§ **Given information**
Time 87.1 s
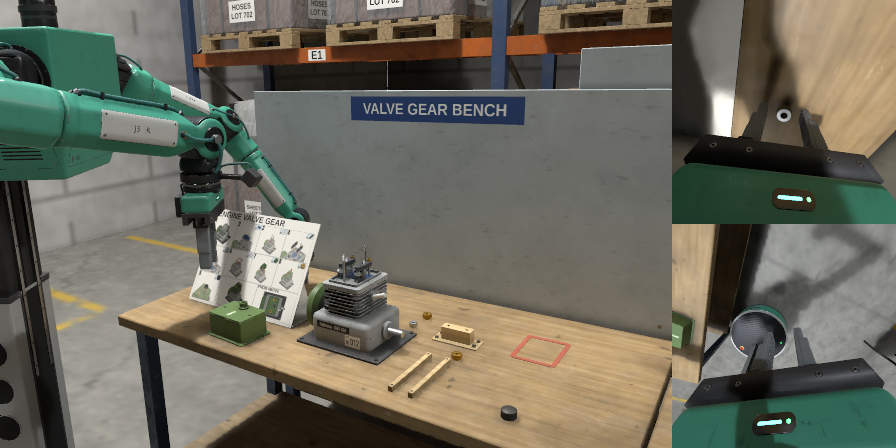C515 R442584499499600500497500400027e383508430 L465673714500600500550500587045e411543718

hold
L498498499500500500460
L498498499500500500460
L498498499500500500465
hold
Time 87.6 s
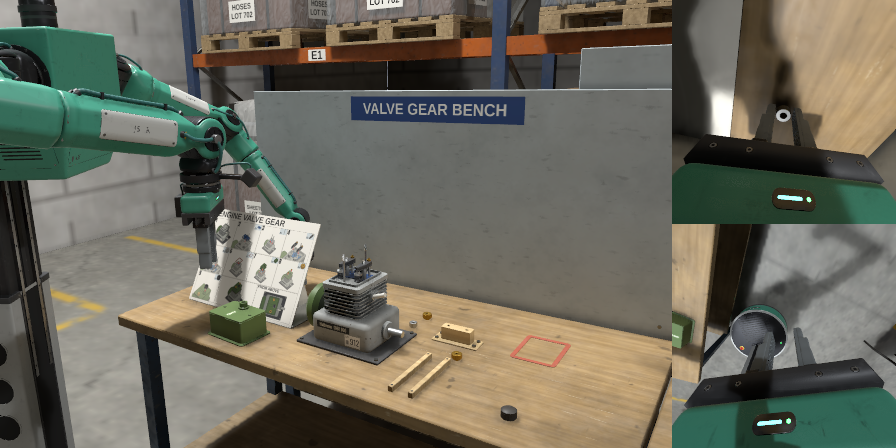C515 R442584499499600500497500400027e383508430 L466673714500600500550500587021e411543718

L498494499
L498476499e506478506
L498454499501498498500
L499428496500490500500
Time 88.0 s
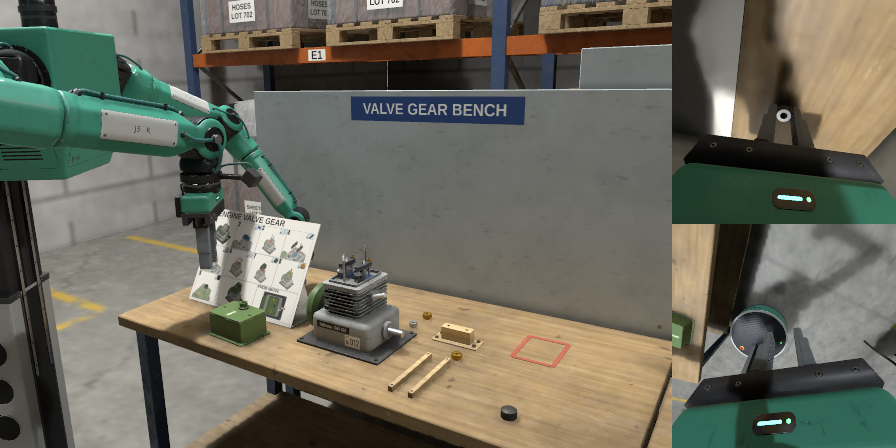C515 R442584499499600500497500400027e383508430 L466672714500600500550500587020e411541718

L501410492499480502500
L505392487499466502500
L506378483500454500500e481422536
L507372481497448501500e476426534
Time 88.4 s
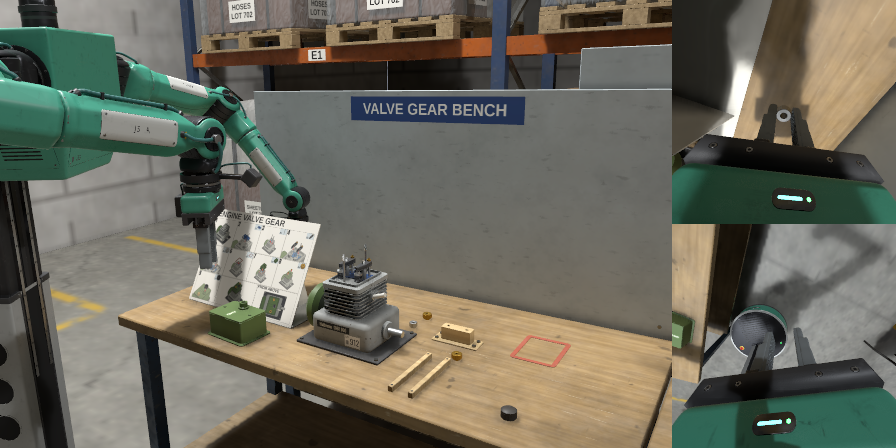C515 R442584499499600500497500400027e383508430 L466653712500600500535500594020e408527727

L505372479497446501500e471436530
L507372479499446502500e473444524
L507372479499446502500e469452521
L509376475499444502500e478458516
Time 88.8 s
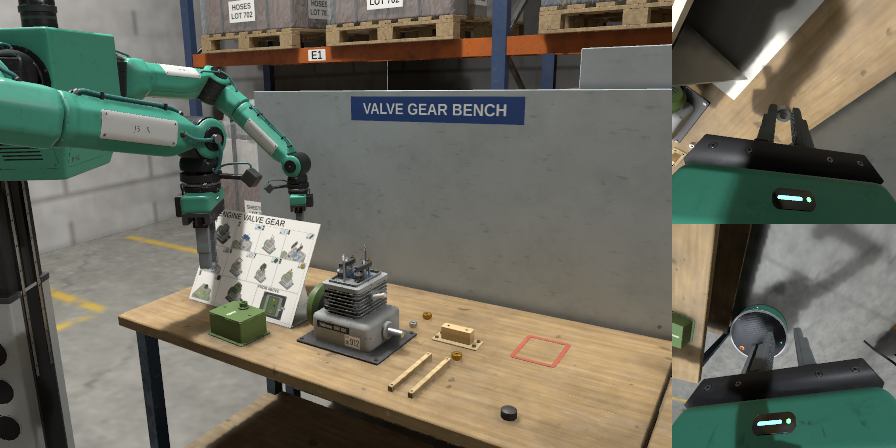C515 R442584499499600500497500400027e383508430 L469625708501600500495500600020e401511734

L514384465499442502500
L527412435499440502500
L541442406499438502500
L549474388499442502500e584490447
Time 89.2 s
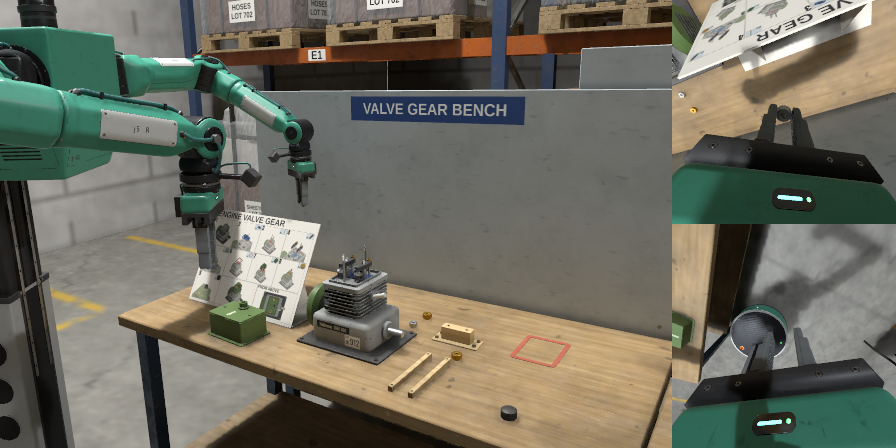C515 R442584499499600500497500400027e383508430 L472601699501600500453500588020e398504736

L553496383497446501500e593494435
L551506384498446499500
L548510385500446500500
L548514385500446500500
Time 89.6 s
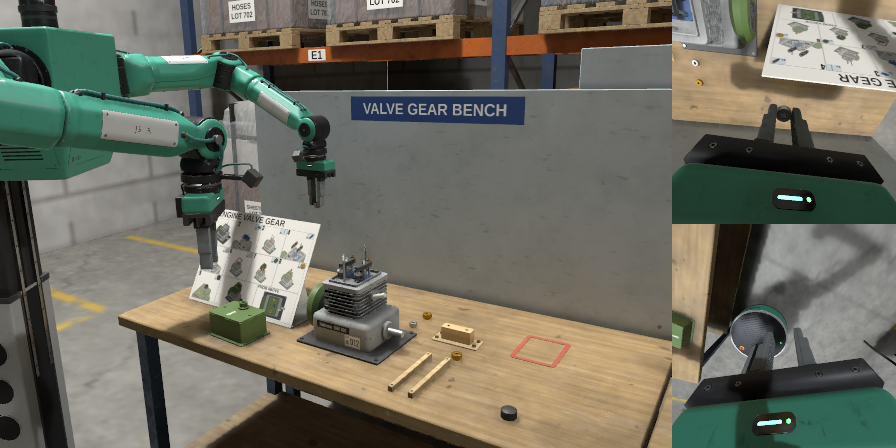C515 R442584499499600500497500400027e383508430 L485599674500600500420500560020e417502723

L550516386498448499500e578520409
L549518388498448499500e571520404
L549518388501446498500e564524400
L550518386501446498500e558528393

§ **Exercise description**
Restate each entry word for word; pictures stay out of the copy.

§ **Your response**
Time 87.1 s
C515 R442584499499600500497500400027e383508430 L465673714500600500550500587045e411543718

hold
L498498499500500500460
L498498499500500500460
L498498499500500500465
hold
Time 87.6 s
C515 R442584499499600500497500400027e383508430 L466673714500600500550500587021e411543718

L498494499
L498476499e506478506
L498454499501498498500
L499428496500490500500
Time 88.0 s
C515 R442584499499600500497500400027e383508430 L466672714500600500550500587020e411541718

L501410492499480502500
L505392487499466502500
L506378483500454500500e481422536
L507372481497448501500e476426534
Time 88.4 s
C515 R442584499499600500497500400027e383508430 L466653712500600500535500594020e408527727

L505372479497446501500e471436530
L507372479499446502500e473444524
L507372479499446502500e469452521
L509376475499444502500e478458516
Time 88.8 s
C515 R442584499499600500497500400027e383508430 L469625708501600500495500600020e401511734

L514384465499442502500
L527412435499440502500
L541442406499438502500
L549474388499442502500e584490447
Time 89.2 s
C515 R442584499499600500497500400027e383508430 L472601699501600500453500588020e398504736

L553496383497446501500e593494435
L551506384498446499500
L548510385500446500500
L548514385500446500500
Time 89.6 s
C515 R442584499499600500497500400027e383508430 L485599674500600500420500560020e417502723

L550516386498448499500e578520409
L549518388498448499500e571520404
L549518388501446498500e564524400
L550518386501446498500e558528393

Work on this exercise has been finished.